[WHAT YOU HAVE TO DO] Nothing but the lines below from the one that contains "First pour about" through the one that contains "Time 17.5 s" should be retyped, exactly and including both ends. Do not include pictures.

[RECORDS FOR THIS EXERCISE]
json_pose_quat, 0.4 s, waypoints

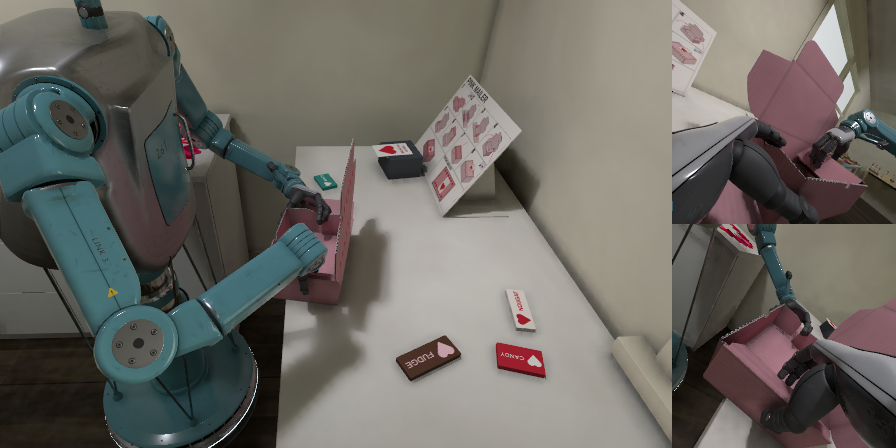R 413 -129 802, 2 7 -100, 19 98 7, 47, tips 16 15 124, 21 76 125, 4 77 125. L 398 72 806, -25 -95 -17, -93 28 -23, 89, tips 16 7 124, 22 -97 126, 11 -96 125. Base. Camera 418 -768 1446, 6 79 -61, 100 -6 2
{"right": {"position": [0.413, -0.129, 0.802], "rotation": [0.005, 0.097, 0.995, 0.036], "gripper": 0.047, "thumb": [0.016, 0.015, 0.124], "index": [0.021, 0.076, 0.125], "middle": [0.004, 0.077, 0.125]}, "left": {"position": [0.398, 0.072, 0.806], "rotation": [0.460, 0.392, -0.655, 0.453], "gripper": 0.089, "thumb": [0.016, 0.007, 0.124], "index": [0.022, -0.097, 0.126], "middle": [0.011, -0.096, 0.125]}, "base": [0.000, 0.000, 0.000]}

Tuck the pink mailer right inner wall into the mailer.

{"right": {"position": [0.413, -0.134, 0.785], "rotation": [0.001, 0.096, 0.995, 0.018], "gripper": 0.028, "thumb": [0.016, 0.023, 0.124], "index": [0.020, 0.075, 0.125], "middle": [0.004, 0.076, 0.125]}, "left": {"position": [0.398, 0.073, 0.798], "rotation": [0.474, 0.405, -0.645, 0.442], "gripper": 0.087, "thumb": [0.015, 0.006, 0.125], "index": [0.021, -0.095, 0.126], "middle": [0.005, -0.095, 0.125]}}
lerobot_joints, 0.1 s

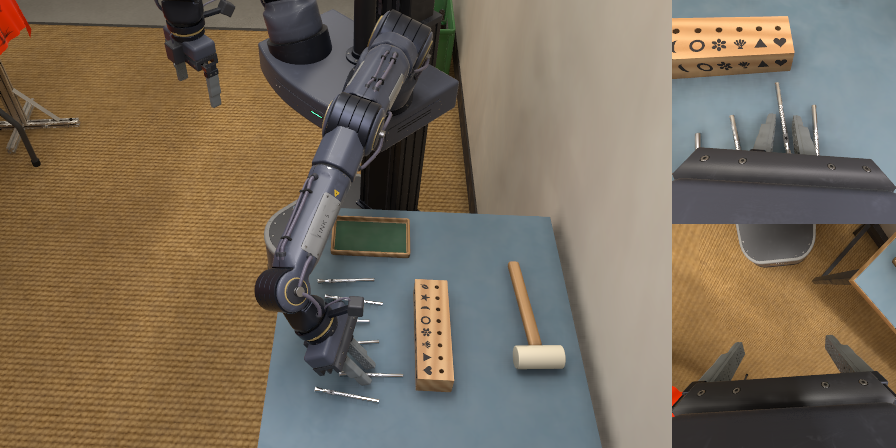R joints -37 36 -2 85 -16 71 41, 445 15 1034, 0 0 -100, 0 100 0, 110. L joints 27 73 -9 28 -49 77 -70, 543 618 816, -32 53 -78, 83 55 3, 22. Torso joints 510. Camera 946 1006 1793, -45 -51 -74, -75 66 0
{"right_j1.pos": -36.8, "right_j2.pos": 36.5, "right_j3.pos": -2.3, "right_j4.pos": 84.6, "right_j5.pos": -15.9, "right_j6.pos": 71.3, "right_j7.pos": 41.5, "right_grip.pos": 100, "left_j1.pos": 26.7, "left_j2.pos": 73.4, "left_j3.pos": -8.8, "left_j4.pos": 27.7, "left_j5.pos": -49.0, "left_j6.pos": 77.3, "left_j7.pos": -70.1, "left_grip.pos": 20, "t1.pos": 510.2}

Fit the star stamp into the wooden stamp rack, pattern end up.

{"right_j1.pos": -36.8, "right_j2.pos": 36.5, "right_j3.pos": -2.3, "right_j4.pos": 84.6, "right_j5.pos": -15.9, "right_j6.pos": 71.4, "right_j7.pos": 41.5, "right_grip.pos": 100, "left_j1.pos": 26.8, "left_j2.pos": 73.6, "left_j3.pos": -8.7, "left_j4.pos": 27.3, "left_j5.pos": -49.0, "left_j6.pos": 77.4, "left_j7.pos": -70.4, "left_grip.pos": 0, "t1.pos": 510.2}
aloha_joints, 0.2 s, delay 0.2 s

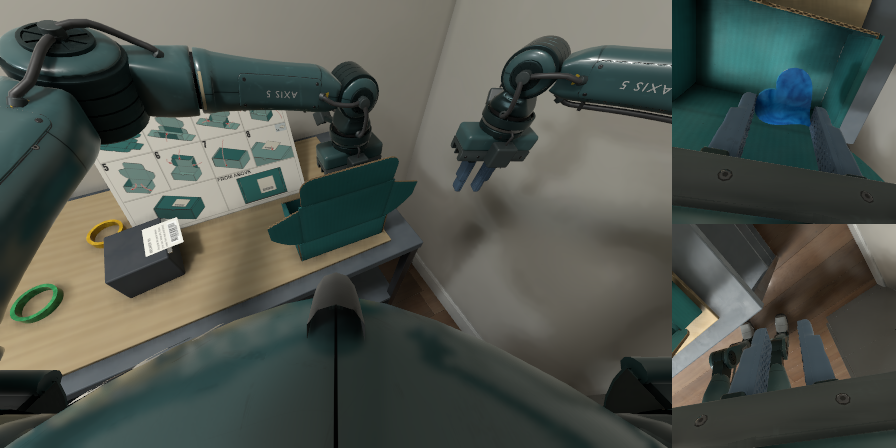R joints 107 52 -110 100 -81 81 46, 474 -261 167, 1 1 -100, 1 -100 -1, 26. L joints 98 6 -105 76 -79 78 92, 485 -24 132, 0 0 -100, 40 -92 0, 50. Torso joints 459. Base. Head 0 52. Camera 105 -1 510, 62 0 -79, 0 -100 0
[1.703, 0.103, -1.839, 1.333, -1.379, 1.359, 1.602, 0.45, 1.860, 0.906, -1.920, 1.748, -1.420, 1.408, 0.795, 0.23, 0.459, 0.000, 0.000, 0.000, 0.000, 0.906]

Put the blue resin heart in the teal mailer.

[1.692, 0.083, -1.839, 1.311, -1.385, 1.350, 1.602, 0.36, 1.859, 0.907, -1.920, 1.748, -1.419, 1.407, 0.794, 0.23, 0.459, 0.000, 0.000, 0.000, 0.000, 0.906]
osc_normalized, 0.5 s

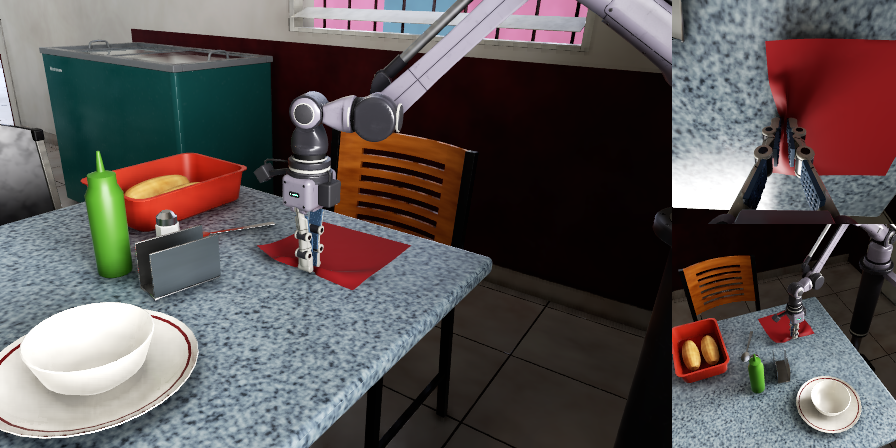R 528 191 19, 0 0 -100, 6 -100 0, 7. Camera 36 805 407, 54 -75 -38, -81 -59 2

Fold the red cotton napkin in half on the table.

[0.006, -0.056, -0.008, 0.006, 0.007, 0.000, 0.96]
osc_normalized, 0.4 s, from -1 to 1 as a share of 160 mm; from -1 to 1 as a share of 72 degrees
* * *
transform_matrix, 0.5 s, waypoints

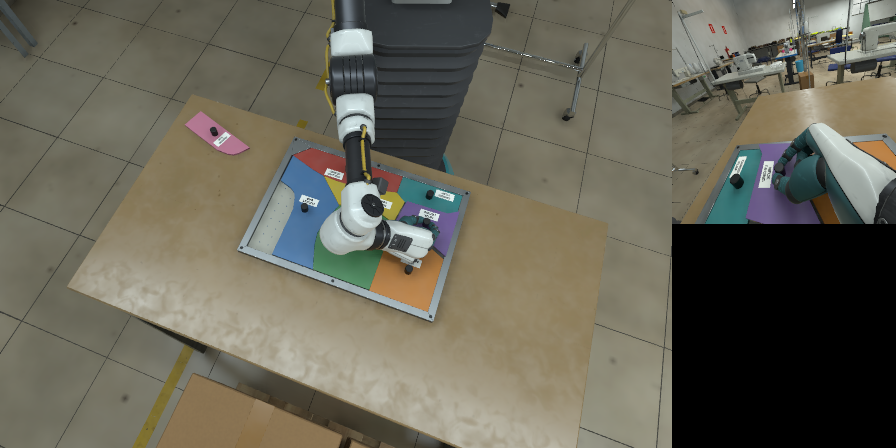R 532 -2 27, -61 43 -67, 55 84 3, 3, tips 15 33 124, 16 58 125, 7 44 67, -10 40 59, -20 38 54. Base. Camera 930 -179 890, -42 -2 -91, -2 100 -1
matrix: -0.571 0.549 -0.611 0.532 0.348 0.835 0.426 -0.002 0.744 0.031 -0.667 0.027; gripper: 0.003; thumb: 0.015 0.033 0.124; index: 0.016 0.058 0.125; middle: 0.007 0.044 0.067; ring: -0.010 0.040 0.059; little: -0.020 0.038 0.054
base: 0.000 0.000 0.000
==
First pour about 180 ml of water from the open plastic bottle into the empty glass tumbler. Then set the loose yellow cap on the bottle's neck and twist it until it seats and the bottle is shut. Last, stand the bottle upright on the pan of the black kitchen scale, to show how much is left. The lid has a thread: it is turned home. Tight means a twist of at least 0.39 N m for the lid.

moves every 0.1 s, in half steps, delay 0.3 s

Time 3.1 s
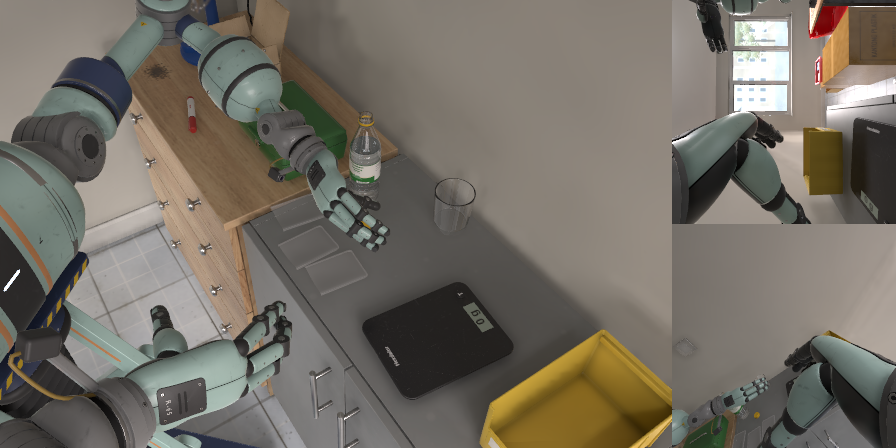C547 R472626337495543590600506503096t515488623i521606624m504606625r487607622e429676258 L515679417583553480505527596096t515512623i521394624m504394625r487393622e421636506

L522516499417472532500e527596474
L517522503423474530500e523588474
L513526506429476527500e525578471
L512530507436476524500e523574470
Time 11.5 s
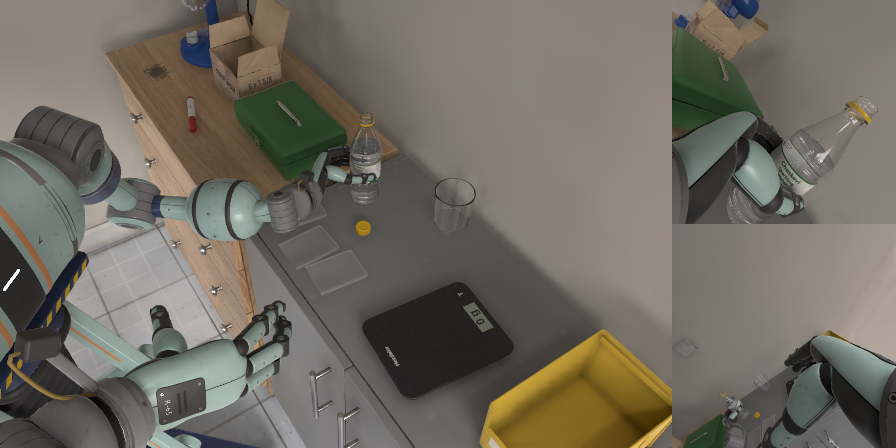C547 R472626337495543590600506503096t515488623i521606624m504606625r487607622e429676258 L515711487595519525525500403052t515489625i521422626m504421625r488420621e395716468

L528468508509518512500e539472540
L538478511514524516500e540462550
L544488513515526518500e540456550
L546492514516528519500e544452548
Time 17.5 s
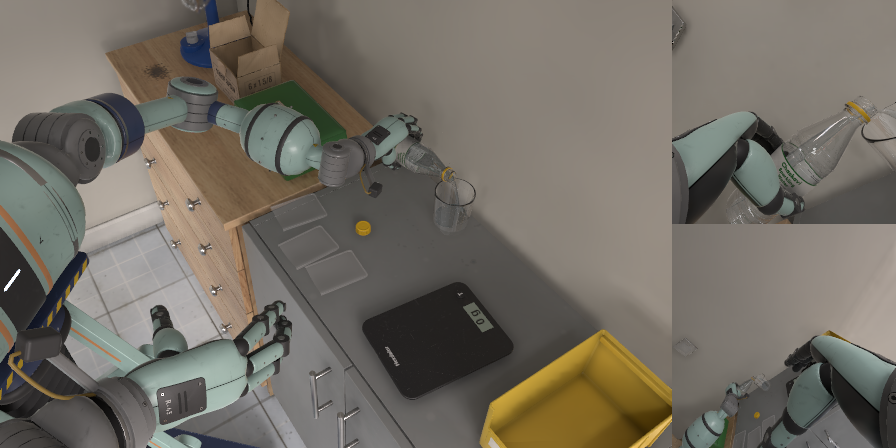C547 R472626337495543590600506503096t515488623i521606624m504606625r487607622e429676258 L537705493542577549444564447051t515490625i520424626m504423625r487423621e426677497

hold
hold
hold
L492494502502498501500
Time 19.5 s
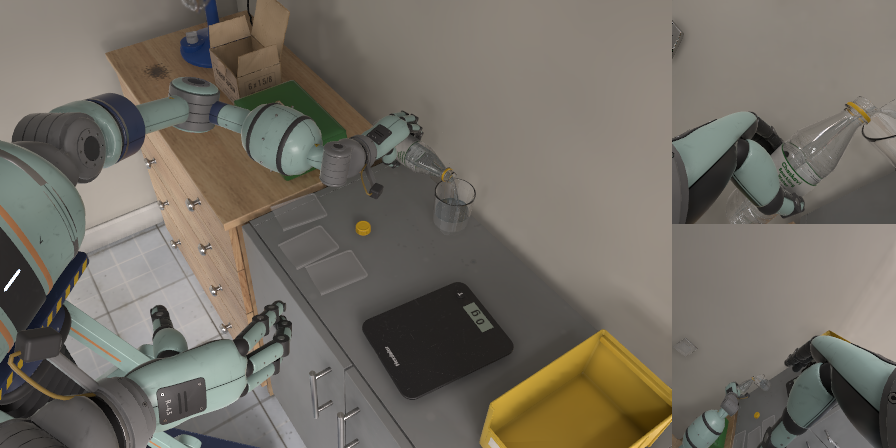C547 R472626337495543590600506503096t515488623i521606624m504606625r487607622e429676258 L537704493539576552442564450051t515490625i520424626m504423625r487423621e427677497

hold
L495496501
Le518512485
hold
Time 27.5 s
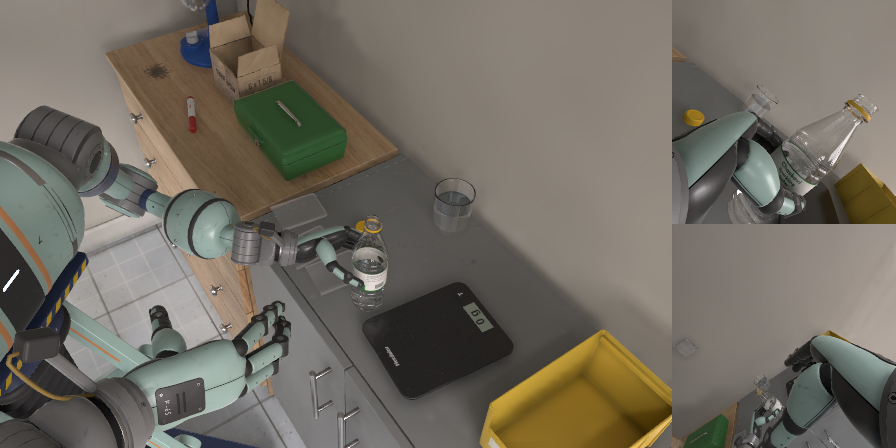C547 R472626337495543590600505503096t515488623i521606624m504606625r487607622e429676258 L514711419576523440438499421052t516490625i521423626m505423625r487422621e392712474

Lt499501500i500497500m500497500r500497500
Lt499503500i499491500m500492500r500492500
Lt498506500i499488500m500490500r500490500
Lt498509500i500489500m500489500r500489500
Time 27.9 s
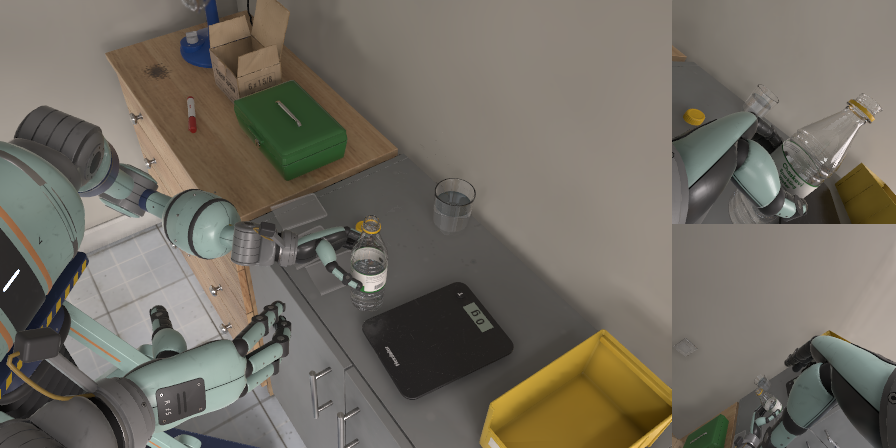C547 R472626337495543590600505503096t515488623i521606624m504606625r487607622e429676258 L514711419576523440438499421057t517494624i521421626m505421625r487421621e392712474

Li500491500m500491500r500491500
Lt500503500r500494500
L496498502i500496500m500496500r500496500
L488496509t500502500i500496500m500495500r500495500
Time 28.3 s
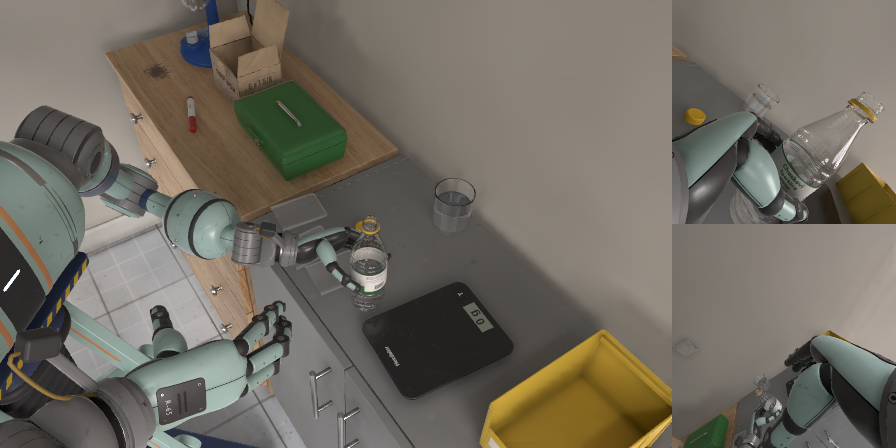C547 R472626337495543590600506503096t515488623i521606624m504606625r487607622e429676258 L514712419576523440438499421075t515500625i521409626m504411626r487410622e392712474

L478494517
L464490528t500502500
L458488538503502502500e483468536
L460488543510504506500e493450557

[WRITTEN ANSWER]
First pour about 180 ml of water from the open plastic bottle into the empty glass tumbler. Then set the loose yellow cap on the bottle's neck and twist it until it seats and the bottle is shut. Last, stand the bottle upright on the pan of the black kitchen scale, to show how much is left. The lid has a thread: it is turned home. Tight means a twist of at least 0.39 N m for the lid.

moves every 0.1 s, in half steps, delay 0.3 s

Time 3.1 s
C547 R472626337495543590600506503096t515488623i521606624m504606625r487607622e429676258 L515679417583553480505527596096t515512623i521394624m504394625r487393622e421636506

L522516499417472532500e527596474
L517522503423474530500e523588474
L513526506429476527500e525578471
L512530507436476524500e523574470
Time 11.5 s
C547 R472626337495543590600506503096t515488623i521606624m504606625r487607622e429676258 L515711487595519525525500403052t515489625i521422626m504421625r488420621e395716468

L528468508509518512500e539472540
L538478511514524516500e540462550
L544488513515526518500e540456550
L546492514516528519500e544452548
Time 17.5 s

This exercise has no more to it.